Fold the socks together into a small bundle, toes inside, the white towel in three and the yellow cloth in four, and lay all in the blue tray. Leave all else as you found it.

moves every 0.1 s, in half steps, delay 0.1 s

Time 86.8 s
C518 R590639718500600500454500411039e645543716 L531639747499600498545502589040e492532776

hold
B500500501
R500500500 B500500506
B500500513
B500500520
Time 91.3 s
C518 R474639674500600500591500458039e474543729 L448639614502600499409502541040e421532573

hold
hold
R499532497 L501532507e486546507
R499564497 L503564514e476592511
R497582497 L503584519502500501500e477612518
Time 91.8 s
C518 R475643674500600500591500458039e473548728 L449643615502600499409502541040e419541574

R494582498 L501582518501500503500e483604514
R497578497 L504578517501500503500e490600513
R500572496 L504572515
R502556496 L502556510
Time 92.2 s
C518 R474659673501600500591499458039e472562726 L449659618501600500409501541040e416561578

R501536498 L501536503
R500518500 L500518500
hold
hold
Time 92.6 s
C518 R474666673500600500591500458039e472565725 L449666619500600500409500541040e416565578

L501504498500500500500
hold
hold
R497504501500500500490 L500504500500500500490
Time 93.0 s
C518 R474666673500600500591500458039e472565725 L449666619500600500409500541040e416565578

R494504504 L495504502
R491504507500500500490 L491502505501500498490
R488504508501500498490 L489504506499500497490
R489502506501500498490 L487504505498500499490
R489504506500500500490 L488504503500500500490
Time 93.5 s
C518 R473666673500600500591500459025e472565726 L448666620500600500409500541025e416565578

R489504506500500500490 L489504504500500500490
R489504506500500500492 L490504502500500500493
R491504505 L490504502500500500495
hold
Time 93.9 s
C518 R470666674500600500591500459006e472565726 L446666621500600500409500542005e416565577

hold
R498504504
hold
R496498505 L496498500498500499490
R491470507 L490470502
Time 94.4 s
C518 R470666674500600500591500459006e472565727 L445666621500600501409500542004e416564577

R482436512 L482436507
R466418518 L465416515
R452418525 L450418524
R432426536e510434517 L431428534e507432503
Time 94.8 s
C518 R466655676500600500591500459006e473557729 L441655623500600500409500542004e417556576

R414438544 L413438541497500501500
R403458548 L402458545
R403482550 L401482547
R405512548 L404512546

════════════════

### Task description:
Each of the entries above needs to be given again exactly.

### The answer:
Fold the socks together into a small bundle, toes inside, the white towel in three and the yellow cloth in four, and lay all in the blue tray. Leave all else as you found it.

moves every 0.1 s, in half steps, delay 0.1 s

Time 86.8 s
C518 R590639718500600500454500411039e645543716 L531639747499600498545502589040e492532776

hold
B500500501
R500500500 B500500506
B500500513
B500500520
Time 91.3 s
C518 R474639674500600500591500458039e474543729 L448639614502600499409502541040e421532573

hold
hold
R499532497 L501532507e486546507
R499564497 L503564514e476592511
R497582497 L503584519502500501500e477612518
Time 91.8 s
C518 R475643674500600500591500458039e473548728 L449643615502600499409502541040e419541574

R494582498 L501582518501500503500e483604514
R497578497 L504578517501500503500e490600513
R500572496 L504572515
R502556496 L502556510
Time 92.2 s
C518 R474659673501600500591499458039e472562726 L449659618501600500409501541040e416561578

R501536498 L501536503
R500518500 L500518500
hold
hold
Time 92.6 s
C518 R474666673500600500591500458039e472565725 L449666619500600500409500541040e416565578

L501504498500500500500
hold
hold
R497504501500500500490 L500504500500500500490
Time 93.0 s
C518 R474666673500600500591500458039e472565725 L449666619500600500409500541040e416565578

R494504504 L495504502
R491504507500500500490 L491502505501500498490
R488504508501500498490 L489504506499500497490
R489502506501500498490 L487504505498500499490
R489504506500500500490 L488504503500500500490
Time 93.5 s
C518 R473666673500600500591500459025e472565726 L448666620500600500409500541025e416565578

R489504506500500500490 L489504504500500500490
R489504506500500500492 L490504502500500500493
R491504505 L490504502500500500495
hold
Time 93.9 s
C518 R470666674500600500591500459006e472565726 L446666621500600500409500542005e416565577

hold
R498504504
hold
R496498505 L496498500498500499490
R491470507 L490470502
Time 94.4 s
C518 R470666674500600500591500459006e472565727 L445666621500600501409500542004e416564577

R482436512 L482436507
R466418518 L465416515
R452418525 L450418524
R432426536e510434517 L431428534e507432503
Time 94.8 s
C518 R466655676500600500591500459006e473557729 L441655623500600500409500542004e417556576

R414438544 L413438541497500501500
R403458548 L402458545
R403482550 L401482547
R405512548 L404512546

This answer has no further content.